Estudos universais identificaram uma grande diferença entre a microbiota das populações urbanas e as das populações indígenas que levam estilos de vida agrários ou caçadores-colectores tradicionais, que se assemelham mais aos dos nossos antepassados primitivos. Estas diferenças parecem ser atribuídas principalmente à perda da diversidade bacteriana, que pode estar ligada à falta de fibra nas dietas ocidentais. A Hadza, uma população de caçadores-colectores que vive na Tanzânia, come 100-150 gramas de fibra alimentar por dia, diz Sonnenburg – dez vezes mais do que uma pessoa típica dos Estados Unidos. Como resultado, bactérias que digerem fibras, como as pertencentes ao gênero Prevotella, que podem formar até 60% do microbioma intestinal em populações não-ocidentais, são muito menos abundantes nos Estados Unidos. A equipa da Sonnenburg demonstrou como estas mudanças podem ficar firmemente enraizadas numa população ao longo de apenas algumas gerações7. Ratos colonizados com microbiota humana e alimentados com uma dieta pobre em fibras perderam espécies microbianas que permaneceram em ratos comendo uma dieta rica em fibras. Quando os descendentes dos ratos de dieta pobre em fibras receberam uma dieta rica em fibras, a perda da espécie foi reversível, mas após quatro gerações, as bactérias em falta desapareceram para sempre.

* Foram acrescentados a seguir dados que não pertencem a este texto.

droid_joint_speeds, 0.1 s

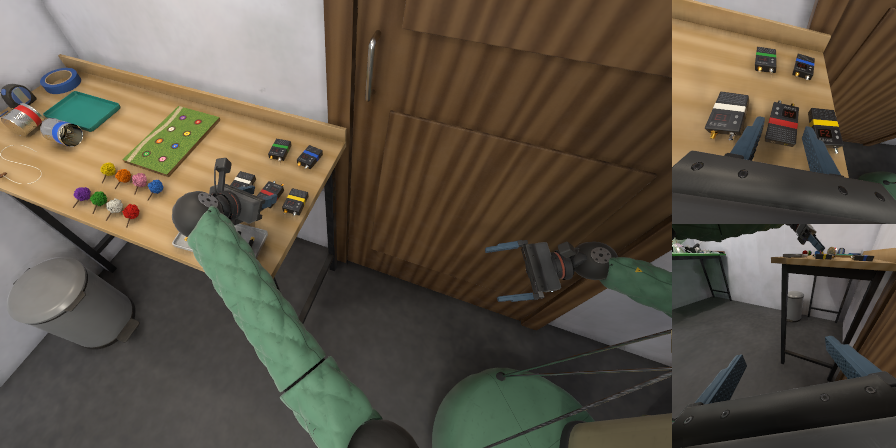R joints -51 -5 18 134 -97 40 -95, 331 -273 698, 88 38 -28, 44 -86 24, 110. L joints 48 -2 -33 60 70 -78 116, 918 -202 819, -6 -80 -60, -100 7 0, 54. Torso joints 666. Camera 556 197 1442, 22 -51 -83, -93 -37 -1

Katherine Amato, antropóloga da Northwestern University em Evanston, Illinois, tem tentado chegar à raiz evolutiva de um microbioma humano saudável, estudando primatas não humanos e rastreando os efeitos das mudanças no estilo de vida e na fisiologia humana. Em geral, diz Amato, as semelhanças na composição microbiológica entre as espécies de primatas são mapeadas de perto para a sua relação evolutiva. Mas em uma análise comparativa de 2019, Amato descobriu que os componentes da microbiota humana (em particular, micróbios de pessoas que vivem em sociedades não industrializadas) não mapearam tão estreitamente quanto se esperava dos nossos parentes mais próximos – os grandes símios, chimpanzés e bonobos8. Em vez disso, a microbiota tinha uma semelhança impressionante com as dos babuínos – uma relação mais distante, mas que tem um estilo de vida mais parecido com o dos primeiros humanos. “A maioria dos grandes símios vive em florestas tropicais e come dietas frutíferas”, diz Amato, “mas tendemos a pensar em nossos ancestrais como vivendo em bosques abertos ou habitats de savana, e comendo uma dieta onívora – como os babuínos”. Isto sugere que factores alimentares e ambientais têm desempenhado um papel proeminente na formação do microbioma humano.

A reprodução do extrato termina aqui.